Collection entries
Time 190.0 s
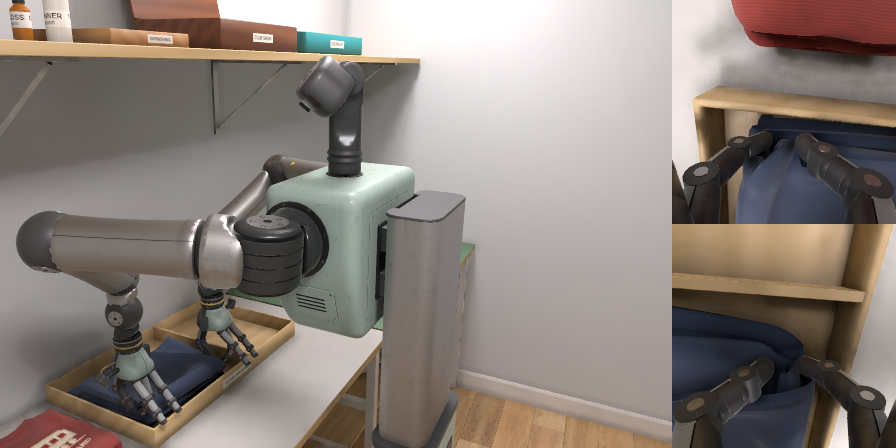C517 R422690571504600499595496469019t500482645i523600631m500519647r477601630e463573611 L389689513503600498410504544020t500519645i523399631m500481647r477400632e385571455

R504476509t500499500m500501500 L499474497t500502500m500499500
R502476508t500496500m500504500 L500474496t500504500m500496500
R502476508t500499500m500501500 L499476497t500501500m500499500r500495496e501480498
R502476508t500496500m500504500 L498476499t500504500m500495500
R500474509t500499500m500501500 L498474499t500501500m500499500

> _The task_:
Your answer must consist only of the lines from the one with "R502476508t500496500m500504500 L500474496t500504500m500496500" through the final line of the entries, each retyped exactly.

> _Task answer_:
R502476508t500496500m500504500 L500474496t500504500m500496500
R502476508t500499500m500501500 L499476497t500501500m500499500r500495496e501480498
R502476508t500496500m500504500 L498476499t500504500m500495500
R500474509t500499500m500501500 L498474499t500501500m500499500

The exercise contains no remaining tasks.